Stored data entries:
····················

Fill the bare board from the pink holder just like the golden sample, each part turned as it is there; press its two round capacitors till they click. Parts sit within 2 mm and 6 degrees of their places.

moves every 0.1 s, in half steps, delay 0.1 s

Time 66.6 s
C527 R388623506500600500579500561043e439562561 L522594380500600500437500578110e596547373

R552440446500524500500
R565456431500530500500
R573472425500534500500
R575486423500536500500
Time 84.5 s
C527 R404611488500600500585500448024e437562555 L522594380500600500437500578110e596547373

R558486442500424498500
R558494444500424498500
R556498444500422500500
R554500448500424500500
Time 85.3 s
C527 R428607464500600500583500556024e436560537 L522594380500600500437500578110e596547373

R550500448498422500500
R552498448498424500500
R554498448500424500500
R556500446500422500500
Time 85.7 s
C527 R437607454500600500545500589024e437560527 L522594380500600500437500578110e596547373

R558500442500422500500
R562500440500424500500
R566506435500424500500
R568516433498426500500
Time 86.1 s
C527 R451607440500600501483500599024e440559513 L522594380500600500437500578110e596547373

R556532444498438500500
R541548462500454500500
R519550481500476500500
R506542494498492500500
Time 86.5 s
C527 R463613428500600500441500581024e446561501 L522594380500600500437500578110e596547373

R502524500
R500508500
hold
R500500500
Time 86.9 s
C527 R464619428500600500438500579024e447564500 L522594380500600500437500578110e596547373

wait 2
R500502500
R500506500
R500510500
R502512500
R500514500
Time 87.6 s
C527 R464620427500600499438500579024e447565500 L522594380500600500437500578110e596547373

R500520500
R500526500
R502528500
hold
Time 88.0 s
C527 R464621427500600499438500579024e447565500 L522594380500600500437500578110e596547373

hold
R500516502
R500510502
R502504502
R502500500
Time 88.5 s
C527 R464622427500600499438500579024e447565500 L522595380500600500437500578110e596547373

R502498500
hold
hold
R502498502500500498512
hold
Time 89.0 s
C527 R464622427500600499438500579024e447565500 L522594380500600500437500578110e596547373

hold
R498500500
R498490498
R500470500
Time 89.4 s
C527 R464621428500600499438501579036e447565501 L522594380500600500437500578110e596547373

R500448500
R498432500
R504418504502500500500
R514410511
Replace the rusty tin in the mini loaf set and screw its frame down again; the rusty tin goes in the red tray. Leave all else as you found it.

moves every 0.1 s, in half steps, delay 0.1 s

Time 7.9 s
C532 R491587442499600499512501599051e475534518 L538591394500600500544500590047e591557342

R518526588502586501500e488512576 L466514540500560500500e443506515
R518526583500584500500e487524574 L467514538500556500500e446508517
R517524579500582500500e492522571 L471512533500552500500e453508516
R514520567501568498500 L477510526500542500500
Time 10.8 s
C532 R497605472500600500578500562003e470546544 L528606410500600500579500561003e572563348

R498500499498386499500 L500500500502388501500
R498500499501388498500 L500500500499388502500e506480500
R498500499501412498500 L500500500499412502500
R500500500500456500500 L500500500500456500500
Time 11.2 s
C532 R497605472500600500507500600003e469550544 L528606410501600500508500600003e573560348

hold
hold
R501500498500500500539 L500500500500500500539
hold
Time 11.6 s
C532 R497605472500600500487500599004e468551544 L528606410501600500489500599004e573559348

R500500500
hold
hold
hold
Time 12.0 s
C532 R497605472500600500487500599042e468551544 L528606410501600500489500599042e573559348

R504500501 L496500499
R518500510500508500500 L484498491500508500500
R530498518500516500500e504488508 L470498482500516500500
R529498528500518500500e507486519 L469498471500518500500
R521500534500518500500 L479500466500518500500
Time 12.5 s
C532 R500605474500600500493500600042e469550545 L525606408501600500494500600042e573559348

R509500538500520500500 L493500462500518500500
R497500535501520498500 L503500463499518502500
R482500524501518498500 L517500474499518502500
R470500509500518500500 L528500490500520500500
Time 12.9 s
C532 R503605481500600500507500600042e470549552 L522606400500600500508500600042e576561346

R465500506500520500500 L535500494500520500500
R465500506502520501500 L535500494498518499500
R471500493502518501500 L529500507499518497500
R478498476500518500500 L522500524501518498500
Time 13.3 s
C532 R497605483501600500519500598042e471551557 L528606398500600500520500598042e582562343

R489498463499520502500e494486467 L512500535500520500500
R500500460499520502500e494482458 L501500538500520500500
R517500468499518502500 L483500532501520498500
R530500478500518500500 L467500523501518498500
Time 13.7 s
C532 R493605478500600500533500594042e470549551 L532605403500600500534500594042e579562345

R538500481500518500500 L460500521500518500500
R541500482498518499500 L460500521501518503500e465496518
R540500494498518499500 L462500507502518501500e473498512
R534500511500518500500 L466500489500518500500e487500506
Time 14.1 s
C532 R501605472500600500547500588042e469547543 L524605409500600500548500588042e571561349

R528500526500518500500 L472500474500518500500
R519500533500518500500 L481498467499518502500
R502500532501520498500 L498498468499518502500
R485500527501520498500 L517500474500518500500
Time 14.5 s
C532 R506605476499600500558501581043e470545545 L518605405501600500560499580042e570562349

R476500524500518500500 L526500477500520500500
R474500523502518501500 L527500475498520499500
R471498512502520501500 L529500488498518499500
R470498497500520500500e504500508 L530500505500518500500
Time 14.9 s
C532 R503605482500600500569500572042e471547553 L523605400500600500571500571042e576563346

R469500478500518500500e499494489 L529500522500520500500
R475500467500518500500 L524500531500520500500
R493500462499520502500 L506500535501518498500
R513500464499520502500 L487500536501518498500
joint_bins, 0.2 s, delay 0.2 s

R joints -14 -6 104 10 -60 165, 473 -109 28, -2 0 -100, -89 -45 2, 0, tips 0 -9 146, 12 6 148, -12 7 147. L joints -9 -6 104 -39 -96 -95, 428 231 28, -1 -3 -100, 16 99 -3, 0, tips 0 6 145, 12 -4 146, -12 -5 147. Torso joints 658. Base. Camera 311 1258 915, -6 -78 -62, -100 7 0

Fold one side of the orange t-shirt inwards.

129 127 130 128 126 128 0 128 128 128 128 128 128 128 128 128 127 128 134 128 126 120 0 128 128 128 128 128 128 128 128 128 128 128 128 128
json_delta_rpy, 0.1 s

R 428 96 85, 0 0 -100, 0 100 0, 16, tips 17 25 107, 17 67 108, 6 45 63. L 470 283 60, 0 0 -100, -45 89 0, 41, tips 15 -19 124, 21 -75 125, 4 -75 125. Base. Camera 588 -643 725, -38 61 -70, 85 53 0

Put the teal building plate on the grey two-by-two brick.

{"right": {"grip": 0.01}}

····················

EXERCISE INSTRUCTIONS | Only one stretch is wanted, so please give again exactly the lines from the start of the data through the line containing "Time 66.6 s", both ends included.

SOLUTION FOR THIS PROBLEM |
Fill the bare board from the pink holder just like the golden sample, each part turned as it is there; press its two round capacitors till they click. Parts sit within 2 mm and 6 degrees of their places.

moves every 0.1 s, in half steps, delay 0.1 s

Time 66.6 s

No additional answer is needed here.